Cognitive Solutioning of Highly-Valued IT Service Contracts

  • Shubhi AsthanaEmail author
  • Aly Megahed
  • Ahmed Nazeem
Conference paper
Part of the Springer Proceedings in Business and Economics book series (SPBE)


Different service providers compete to win high valued IT service contracts in a tender kind of process, by providing comprehensive solutions that would fulfil the requirements of their client. Client requirements include services such as account management, storage systems, databases, and migrating the client infrastructure to the cloud. Preparing a solution is a step-wise process where a client shares the Request for Proposals (RFP) which documents the details of services required, and then service providers prepare solutions to fulfil these RFPs. The latter, usually referred to as “solutioning”, can be a lengthy, time-consuming process. Therefore, solutioning automation could result in efficiency increases and cost reductions for the providers. In this paper, we propose an automated, cognitive, end-to-end solutioning methodology that is comprised of 3 steps. The first step involves a textual analytics approach for mining the RFP documents, and extracting the client requirements and constraints.
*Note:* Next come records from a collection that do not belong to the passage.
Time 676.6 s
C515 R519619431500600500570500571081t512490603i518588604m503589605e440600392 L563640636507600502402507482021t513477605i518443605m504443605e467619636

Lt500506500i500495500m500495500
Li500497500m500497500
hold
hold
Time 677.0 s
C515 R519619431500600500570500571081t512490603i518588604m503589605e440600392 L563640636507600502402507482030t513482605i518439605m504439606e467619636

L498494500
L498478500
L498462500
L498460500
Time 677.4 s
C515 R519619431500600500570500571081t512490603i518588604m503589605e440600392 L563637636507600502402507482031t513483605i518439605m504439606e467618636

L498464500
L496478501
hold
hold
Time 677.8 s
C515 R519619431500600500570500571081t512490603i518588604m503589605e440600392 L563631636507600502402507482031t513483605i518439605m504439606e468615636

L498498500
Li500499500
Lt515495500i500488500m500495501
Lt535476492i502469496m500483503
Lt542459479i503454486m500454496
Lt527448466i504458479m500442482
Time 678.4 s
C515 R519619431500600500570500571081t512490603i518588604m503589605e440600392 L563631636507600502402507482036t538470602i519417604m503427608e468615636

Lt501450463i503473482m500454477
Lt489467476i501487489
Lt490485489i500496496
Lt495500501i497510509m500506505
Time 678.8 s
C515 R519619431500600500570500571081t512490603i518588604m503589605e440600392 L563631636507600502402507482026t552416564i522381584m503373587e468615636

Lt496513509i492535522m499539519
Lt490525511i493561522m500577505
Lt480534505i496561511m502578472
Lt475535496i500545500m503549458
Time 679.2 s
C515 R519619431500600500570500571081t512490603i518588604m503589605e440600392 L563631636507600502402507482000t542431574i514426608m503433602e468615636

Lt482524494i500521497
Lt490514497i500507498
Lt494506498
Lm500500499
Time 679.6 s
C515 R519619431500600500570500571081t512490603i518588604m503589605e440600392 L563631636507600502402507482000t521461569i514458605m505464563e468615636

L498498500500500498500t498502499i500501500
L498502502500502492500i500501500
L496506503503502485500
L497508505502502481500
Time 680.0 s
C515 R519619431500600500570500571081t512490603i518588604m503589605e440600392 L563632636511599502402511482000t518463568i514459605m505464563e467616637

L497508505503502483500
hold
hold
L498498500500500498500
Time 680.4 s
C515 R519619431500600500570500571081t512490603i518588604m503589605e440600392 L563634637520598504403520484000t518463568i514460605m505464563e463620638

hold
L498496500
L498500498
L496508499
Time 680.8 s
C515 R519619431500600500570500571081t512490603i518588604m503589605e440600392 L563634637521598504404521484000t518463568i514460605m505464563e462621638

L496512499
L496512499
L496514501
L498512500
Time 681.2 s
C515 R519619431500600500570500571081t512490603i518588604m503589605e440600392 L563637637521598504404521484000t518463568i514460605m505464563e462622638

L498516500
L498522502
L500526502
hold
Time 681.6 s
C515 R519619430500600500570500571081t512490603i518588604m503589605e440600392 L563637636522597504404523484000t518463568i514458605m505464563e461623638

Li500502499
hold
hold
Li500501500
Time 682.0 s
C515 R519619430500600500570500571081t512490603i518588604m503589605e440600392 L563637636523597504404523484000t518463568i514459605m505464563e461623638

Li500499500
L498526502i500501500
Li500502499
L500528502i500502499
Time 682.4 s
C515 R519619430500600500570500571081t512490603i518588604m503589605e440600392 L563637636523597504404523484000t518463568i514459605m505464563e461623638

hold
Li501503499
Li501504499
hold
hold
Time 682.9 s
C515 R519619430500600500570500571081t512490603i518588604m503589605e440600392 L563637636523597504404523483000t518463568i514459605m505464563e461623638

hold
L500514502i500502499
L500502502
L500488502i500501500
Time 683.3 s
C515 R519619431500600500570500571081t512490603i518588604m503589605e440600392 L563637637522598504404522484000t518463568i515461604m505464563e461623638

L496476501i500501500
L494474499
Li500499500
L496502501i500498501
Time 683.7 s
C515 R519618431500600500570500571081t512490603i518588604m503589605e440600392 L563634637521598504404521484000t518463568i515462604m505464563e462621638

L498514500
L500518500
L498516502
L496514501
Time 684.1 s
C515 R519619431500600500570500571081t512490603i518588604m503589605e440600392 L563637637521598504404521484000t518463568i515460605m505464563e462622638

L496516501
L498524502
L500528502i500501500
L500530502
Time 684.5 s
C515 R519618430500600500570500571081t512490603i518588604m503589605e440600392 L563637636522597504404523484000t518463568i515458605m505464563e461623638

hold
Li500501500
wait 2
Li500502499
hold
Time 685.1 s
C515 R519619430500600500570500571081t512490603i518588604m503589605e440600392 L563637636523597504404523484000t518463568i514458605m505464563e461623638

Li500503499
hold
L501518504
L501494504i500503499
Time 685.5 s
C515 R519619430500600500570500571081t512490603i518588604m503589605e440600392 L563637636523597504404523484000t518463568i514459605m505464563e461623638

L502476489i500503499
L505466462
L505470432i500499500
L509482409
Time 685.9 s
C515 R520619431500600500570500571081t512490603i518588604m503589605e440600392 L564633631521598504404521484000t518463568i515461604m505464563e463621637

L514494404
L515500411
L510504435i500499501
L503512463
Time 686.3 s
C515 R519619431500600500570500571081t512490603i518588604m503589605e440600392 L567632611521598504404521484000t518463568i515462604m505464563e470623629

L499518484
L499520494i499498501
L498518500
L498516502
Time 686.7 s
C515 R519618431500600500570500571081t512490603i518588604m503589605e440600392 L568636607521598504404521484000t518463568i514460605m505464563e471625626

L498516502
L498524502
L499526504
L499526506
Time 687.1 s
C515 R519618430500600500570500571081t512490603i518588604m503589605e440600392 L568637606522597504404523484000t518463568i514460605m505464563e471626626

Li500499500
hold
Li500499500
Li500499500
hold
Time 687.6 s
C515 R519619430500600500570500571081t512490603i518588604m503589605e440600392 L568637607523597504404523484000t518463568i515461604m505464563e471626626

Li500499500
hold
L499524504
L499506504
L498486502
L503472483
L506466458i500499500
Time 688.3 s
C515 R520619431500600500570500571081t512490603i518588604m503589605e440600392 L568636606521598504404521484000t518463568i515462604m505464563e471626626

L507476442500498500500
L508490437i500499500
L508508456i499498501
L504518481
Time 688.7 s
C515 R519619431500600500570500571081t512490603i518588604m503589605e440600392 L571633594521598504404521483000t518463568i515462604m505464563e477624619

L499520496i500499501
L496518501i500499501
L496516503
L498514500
Second, we formulate an optimization model that chooses the optimal set of offerings (that the provider can offer) and their attribute values that cover the client requirements at a minimum cost. Finally, we require market benchmarks to compute pricing of the chosen offerings. Market benchmarks are sometimes unknown for some offerings or for some attributes of these offerings. Thus, in that third step, we show an iterative method to estimate the missing benchmarks along with a confidence score. We validate our methodology by applying it to a real-world application with a comprehensive dataset. We show that it takes minutes to run our method, compared to the days and sometimes weeks for the case of manual solutioning. We also illustrate that our methodology provides more accurate solutions compared to manual solutioning.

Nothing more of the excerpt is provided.